Patch-wise multi-label classification provides an efficient alternative to full pixel-wise segmentation on high-resolution images, particularly when the objective is to determine the presence or absence of target objects within a patch rather than their precise spatial extent. This formulation substantially reduces annotation cost, simplifies training, and allows flexible patch sizing aligned with the desired level of decision granularity. In this work, we focus on a special case, patch-wise binary classification, applied to the detection of a single class of interest (tumor) on high-resolution multimodal nonlinear microscopy images. We show that, although this simplified formulation enables efficient model development, it can introduce spurious correlations between patch composition and labels: tumor patches tend to contain larger tissue regions, whereas non-tumor patches often consist mostly of background with small tissue areas. We further quantify the bias in model predictions caused by this spurious correlation, and propose to use a debiasing strategy to mitigate its effect. Specifically, we apply GERNE, a debiasing method that can be adapted to maximize worst-group accuracy (WGA). Our results show an improvement in WGA by approximately 7% compared to ERM for two different thresholds used to binarize the spurious feature. This enhancement boosts model performance on critical minority cases, such as tumor patches with small tissues and non-tumor patches with large tissues, and underscores the importance of spurious correlation-aware learning in patch-wise classification problems.

Paper Structure

This paper contains 19 sections, 5 equations, 1 figure, 1 table.

Figures (1)

  • Figure 1: Illustration of the patch-wise classification pipeline and the emergence of spurious correlations between patch composition and binary labels. Top row: A high-resolution multimodal nonlinear image (left) sourced from dataset is divided into fixed-size patches to fit the neural network input. The corresponding pixel-wise segmentation mask is shown in the center (red: tumor tissue; black: non-tumor regions, including healthy tissue and background). The binarized patch-wise labels are shown on the right, where each patch is assigned a positive label (red) if it contains at least one tumor pixel, and a negative label (black) otherwise. Bottom row: Histogram-based analysis (on the test set of the dataset under study dataset) of patch composition reveals strong correlations between tissue size and patch labels. The estimated conditional distributions of $p(r_{P_k}^{\mathrm{tumor}} \mid y_k = 1)$, $p(r_{P_k}^{\mathrm{tumor\text{-}tissue}} \mid y_k = 1)$, and $p(r_{P_k}^{\mathrm{tissue}} \mid y_k = 0)$ are shown from left to right as normalized histograms.
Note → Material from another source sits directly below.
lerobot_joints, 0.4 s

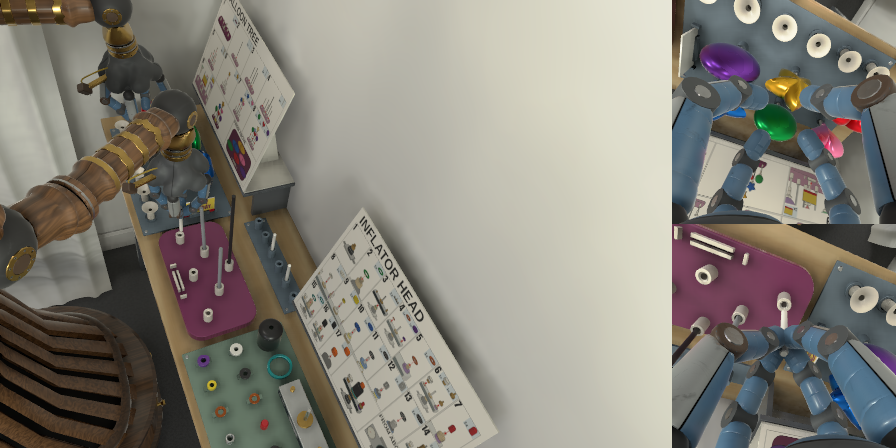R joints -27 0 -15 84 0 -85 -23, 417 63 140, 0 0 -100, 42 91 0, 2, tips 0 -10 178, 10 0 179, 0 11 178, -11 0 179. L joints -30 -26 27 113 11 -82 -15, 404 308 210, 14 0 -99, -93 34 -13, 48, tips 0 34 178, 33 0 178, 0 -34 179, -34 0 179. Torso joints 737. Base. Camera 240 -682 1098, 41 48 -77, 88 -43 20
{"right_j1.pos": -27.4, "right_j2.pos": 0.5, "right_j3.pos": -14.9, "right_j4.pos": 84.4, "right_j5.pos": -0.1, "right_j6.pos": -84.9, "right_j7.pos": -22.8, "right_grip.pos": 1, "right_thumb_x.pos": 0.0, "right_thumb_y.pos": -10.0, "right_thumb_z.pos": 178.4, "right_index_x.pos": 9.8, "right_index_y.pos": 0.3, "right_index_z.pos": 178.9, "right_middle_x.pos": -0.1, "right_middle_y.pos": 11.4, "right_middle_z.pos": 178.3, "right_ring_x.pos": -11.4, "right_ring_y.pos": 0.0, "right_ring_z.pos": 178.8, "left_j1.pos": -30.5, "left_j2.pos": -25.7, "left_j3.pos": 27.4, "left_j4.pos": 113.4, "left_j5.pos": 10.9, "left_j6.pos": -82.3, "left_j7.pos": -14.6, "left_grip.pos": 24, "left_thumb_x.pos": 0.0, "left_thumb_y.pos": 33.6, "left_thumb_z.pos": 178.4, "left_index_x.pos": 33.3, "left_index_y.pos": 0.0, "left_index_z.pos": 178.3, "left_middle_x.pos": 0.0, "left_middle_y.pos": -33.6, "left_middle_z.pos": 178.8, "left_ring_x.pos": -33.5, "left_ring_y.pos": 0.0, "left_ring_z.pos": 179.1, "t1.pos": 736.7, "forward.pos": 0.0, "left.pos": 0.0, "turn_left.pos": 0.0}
Tumor patches tend to contain larger tissue regions, whereas non-tumor patches are dominated by background with minimal tissue. These correlations may introduce shortcuts for ERM-trained models, causing models to rely on non-causal features such as overall tissue size. To verify whether these spurious correlations are exploited by the model, we trained a standard ERM-based binary classifier and overlaid, for each distribution, the proportion of correct (green) and incorrect (red) predictions. The resulting pattern confirms that models can rely on non-causal cues such as overall tissue size, underscoring the need for debiasing strategies in patch-based learning frameworks.